После вопроса наступило недолгое молчание. Социалистка, закусив губу, думала над ответом, а Орлов, горько ухмыльнувшись, следил за её мимикой.
– Как тебе сказать… – медленно начала Виктория.
– Так и скажи.
– Наша партия – оппозиционная. Мы против той власти, которая в России сейчас. Мы действуем против неё…
– Чо, прям по-серьёзному, действуте? Как, потрясанием кулаками на митингах? – улыбнулся парень.
– В прошлом году вся Москва обсуждала возможность импичмента. Это гарантированно подорвало доверие к правительству и дало малый, но точный сбой в экономике. Данной работой занималась именно наша партия.
– Так вы революционеры, что ли?! – Сложив свои домыслы, Орлов запаниковал. Он успел проклясть себя трижды,
– Нет, мы всего лишь диссиденты. Но времена меняются! Послушай, – она схватила парня за плечи, приблизив к своему лицу, – ты хочешь, чтобы твой отец погиб не напрасно?!
– Но вы… Вы же… – Миша отчаянно задыхался.
– Да или нет? – повторила Виктория.
– ДА! Но я не буду участвовать в вашей…
– Но...
– А будешь учиться на «историческом отделении нашего института»! Партия может обеспечить тебе прикрытие, хотя бы относительную безопасность. Иначе ты без пяти минут труп, кто с тобой церемониться будет. Ты продолжишь работу отца, которую он не успел завершить. Мы сообщим твоим близким, что с тобой всё хорошо. Но покидать штаб одному – это верная гибель. – Виктория доверительно убрала прядь волос с глаз. – Пойми, не мы выбираем, время, обстоятельства выбирают. Если сидеть сложа руки и не принимать кардинальных мер, будет только хуже и хуже. Для счастья семьи как раз надо было никуда не лезть, а жить тихо. Отец хотел, чтобы семья жила в лучшем, справедливом мире, потому это и случилось.
Девушка отпустила Орлова, подошла к одному из шкафов и достала довольно объемную белую папку, перевязанную резинками
– На сегодня новостей хватит, а то у тебя «крыша поедет». Я поверхностно рассказала тебе о нашем деле. Есть какие-нибудь вопросы?
Миша кивнул, стараясь не паниковать и разложить всё по полочкам.
– Насчет отца мне все понятно. Но почему ты, в таком молодом возрасте, пошла на это? Зачем тебе политика?
– Просто я патриотка, я не могу смотреть, как рушится страна, в которой я родилась, – пожала плечами социалистка. – И многим из тех, кого ты видел здесь. Все они из разных городов, объединились и получилась наш партийный состав.
– Но ты же учишься где-то? – не унимался Орлов.

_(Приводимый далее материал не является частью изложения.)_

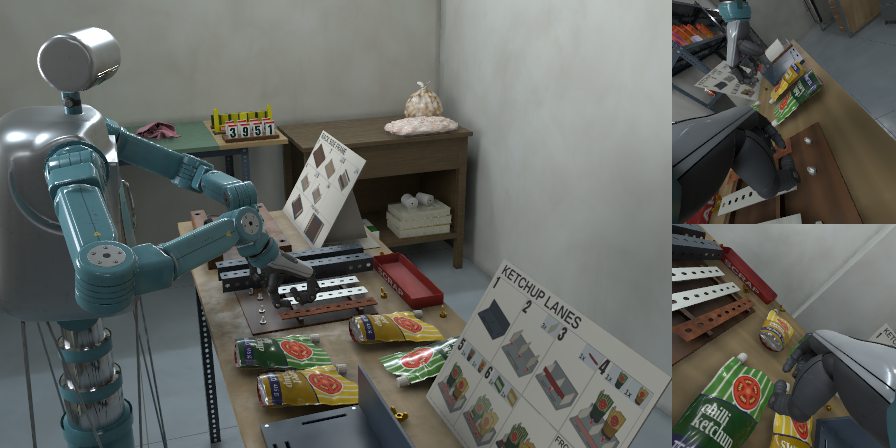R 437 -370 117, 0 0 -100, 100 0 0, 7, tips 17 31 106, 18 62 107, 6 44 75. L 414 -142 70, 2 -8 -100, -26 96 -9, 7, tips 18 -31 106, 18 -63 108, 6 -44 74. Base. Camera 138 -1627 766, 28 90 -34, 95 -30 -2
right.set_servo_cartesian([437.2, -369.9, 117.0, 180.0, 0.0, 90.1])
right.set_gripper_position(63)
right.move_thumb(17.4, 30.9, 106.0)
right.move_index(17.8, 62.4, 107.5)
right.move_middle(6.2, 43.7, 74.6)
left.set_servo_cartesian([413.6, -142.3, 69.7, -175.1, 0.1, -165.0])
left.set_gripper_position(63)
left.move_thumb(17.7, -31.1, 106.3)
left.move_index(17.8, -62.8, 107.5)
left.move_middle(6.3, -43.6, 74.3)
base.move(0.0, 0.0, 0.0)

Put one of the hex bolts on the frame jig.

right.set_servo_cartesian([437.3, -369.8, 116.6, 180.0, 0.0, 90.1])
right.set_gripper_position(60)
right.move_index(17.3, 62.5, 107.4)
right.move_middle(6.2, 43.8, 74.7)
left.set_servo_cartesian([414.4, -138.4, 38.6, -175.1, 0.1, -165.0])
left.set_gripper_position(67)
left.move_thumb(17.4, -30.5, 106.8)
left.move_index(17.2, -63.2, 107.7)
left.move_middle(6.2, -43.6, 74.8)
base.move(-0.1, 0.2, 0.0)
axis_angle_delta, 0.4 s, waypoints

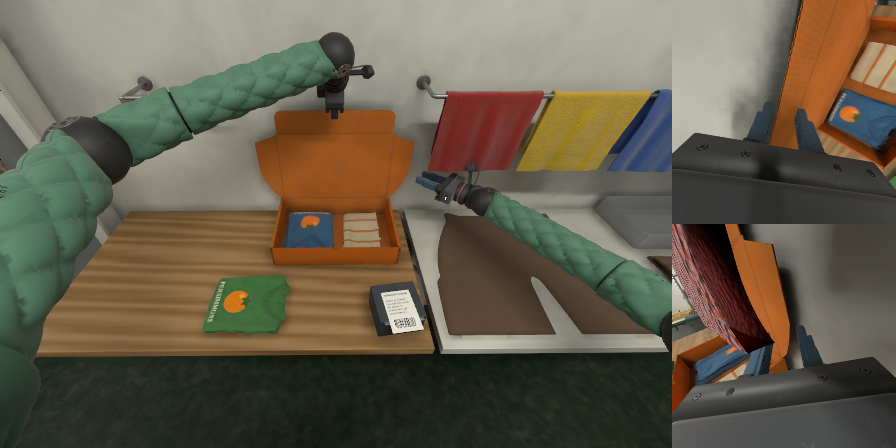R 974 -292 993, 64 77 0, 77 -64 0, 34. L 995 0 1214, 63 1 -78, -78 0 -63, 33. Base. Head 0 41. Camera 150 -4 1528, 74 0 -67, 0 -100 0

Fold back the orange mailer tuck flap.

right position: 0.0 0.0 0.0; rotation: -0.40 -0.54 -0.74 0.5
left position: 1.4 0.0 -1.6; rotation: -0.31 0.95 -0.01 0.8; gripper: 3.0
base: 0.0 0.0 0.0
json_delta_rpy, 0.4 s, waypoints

– Так! Обо мне потом поговорим! Сейчас ты должен ознакомиться с кратким содержанием начала двадцатого века, ознакомиться с уставом партии РСДРП, курс и программу, а потом перейти к тезисам. Написано там все просто, ты поймешь, если хоть раз читал историю в школе. Если будут вопросы – спрашивай. Я сейчас пойду, зарегистрирую тебя, а ты осваивайся. Привыкай к новой жизни.
Виктория улыбнулась ему на прощание и хотела было идти, однако парень ее одернул.
– Подожди. Ты столько для меня сегодня сделала, что мне неловко. И я хотел вернуть вот это.
Он вытащил из кармана куртки календарик и протянул девушке.
От её же последовала странная реакция: зрачки мгновенно расширились, а на лице отпечатался такой ужас, который, возможно, она даже не испытывала при известии о гибели знакомого человека.
– Он был у тебя! – гневно воскликнула она, выхватывая его из рук Миши и лихорадочно распрямляя помятые уголки.
– Да, – Орлов был смущён. – Он выпал у тебя из кармана. Кстати о календаре… Кто такой Дзержинский? Писатель или врач? Почему год закрашен? И зачем даты обведены?